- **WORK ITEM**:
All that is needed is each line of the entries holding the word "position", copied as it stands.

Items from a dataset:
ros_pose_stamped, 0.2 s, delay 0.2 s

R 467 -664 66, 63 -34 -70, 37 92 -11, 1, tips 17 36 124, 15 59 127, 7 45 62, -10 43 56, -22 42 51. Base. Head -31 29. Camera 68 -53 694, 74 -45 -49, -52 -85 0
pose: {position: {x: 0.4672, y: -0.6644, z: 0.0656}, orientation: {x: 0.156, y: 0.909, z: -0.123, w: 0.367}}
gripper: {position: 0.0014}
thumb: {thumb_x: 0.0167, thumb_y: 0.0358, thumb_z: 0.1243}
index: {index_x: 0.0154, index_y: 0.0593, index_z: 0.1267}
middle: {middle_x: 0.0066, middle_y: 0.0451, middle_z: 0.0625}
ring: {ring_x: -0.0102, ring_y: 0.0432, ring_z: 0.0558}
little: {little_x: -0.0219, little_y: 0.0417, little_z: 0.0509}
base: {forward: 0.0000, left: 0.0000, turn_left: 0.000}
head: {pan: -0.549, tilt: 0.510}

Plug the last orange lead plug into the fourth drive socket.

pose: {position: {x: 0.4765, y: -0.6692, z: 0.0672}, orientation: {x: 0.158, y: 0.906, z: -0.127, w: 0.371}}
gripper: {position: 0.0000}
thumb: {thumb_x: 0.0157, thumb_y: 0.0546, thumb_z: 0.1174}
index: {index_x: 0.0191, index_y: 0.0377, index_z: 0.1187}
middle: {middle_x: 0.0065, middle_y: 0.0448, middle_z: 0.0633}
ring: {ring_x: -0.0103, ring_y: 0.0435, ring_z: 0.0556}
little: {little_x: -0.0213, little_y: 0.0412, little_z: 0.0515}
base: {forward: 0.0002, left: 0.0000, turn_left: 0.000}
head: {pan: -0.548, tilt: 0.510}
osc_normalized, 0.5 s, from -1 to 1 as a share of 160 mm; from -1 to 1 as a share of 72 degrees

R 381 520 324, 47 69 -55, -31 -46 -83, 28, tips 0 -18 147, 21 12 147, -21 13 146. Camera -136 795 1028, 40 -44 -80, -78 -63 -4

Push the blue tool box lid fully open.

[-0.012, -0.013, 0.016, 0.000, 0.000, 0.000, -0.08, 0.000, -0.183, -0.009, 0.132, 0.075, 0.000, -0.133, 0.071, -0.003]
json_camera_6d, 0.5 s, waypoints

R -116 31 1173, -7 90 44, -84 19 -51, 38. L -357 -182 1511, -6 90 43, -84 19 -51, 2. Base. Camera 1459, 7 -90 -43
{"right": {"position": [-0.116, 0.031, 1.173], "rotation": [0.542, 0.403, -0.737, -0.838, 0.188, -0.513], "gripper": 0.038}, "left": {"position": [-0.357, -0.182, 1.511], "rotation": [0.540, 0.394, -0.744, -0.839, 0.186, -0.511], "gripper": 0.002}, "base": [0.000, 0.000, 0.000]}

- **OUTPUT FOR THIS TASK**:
pose: {position: {x: 0.4672, y: -0.6644, z: 0.0656}, orientation: {x: 0.156, y: 0.909, z: -0.123, w: 0.367}}
gripper: {position: 0.0014}
pose: {position: {x: 0.4765, y: -0.6692, z: 0.0672}, orientation: {x: 0.158, y: 0.906, z: -0.127, w: 0.371}}
gripper: {position: 0.0000}
{"right": {"position": [-0.116, 0.031, 1.173], "rotation": [0.542, 0.403, -0.737, -0.838, 0.188, -0.513], "gripper": 0.038}, "left": {"position": [-0.357, -0.182, 1.511], "rotation": [0.540, 0.394, -0.744, -0.839, 0.186, -0.511], "gripper": 0.002}, "base": [0.000, 0.000, 0.000]}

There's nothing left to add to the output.